For a technical exception (database not accessible, .... ) you don't want the same handling as for a business exception (user providing input that makes no sense, for instance).
After all, for the first type, you are responsible. you'll need to de-bug your code.
For the second type, your user just should read the users manual, and learn to work with the software.
These are just examples, tons of them around.
Because you may need specialized exceptions.
For isntance, IOException tells you that the encountered exception has something to do with IO. Also, when catching an exception, you might want to hace a different behavior for an IOException and an ExecutionException:
try{
// ...
} catch (IOException e) {
// do something for IOException
} catch (ExecutionException e) {
// do something for ExecutionException
}
In addition, some Exception may have specific attribute: you can create an Exception when reading a file such that it has a int line attribute indicating which line provoked the exception.

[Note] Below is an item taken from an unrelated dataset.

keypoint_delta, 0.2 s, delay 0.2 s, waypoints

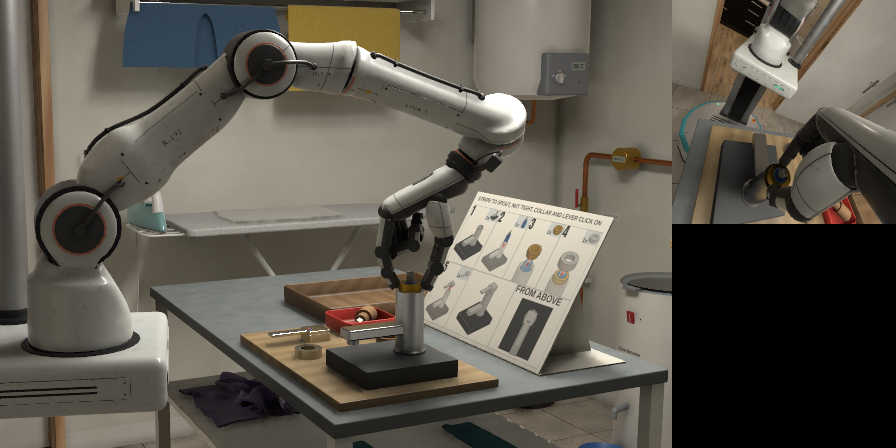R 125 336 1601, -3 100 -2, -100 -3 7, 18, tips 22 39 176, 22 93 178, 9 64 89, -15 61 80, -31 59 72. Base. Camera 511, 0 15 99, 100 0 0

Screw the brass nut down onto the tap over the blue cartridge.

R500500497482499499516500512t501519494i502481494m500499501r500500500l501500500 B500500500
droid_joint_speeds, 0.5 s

In Java, the good practive is to create your class in the package that makes the most sense for the class itself, whether the class implements an interface in an other package or not.
So my custom exception is PatternFormatException, and I've appended throws PatternFormatException, to the end of my method, but I'm wondering how I can actually get the method to physically throw it? Do I use if statements? i.e.

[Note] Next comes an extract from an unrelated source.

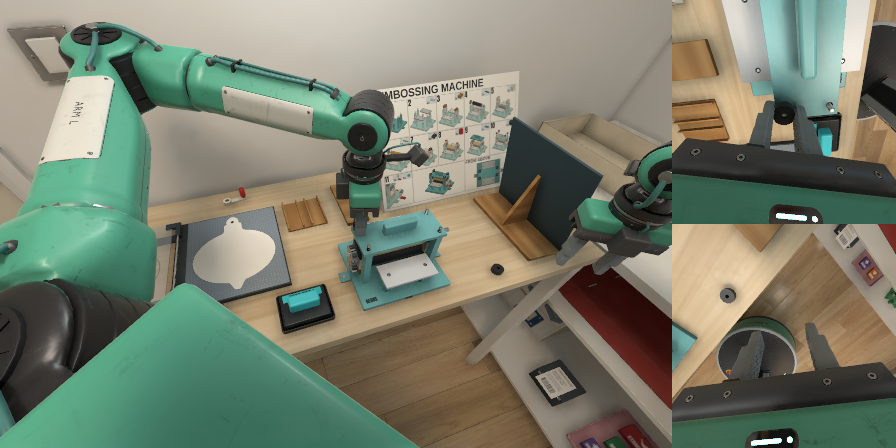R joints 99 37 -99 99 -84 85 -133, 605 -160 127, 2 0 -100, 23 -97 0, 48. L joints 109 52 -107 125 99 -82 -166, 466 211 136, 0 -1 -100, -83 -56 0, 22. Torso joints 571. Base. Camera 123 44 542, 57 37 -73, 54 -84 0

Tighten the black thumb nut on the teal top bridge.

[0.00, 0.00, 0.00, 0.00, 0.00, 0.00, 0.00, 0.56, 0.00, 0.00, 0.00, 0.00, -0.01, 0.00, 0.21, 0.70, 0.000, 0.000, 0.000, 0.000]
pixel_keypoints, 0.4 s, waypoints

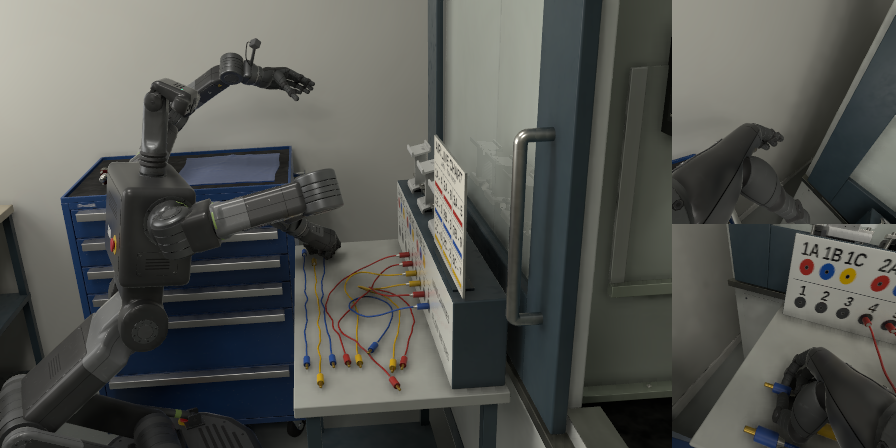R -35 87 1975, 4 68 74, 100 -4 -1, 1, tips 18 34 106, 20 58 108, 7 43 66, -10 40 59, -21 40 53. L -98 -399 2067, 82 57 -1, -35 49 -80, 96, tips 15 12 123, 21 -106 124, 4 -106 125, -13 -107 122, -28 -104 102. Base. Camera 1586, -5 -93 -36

if //[doesn't_parse] throw PatternFormatException
This seems cumbersome for many different lines of code? Can I catch a more universal in built exception i.e. NumberFormatException, and then in the handling of this, throw my own exception?
You throw an exception using the throw keyword:
throw new PatternFormatException(...);
Generally you want to catch exceptions as early as they occur and handle them properly. If you want your parser (or whatever program you are writing) to generate meaningful errors, it's usually a good idea to wrap any caught exception and re-throw it, embedded in a more meaningful exception, giving the user a better idea of how things went wrong.
Something like this:
try {
doSomething(); // throws SomeException
doSomethingElse(); // throws SomeOtherException
}
catch (Exception e) {
throw new PatternFormatException(..., e);
}
generally is fine, if you know exactly what exceptions might happen and if all of them are properly encapsulated by PatternFormatException. However, the key idea of Exceptions in Java is that you are always aware of all the possible Exceptions that can happen. That is why Java forces you to add all possibly thrown Exceptions (except for RuntimeException) to the method declaration.
A safer design would be:
try {
doSomething(); // throws SomeException
doSomethingElse(); // throws SomeOtherException
}
catch (SomeException e) {
throw new PatternFormatException(..., e);
}
catch (SomeOtherException e2) {
throw new PatternFormatException(..., e2);
}
catch (Exception e3) {
throw new UnexpectedPatternFormatException(..., e3);
}
Note that the first two catches call different constructors, and thus can handle different Exceptions differently. The last catch wraps an unexpected exception because your program encountered an exception (probably a RuntimeException) that you did not plan for. If users then complain about UnexpectedPatternFormatException, you can just go back to your code and fix the code so that the underlying Exception either does not get thrown anymore or gets wrapped in a more meaningful way. You can also just use a single UnexpectedMySomethingException class as the fall-back for all try/catch blocks that you have, to keep things a bit simpler.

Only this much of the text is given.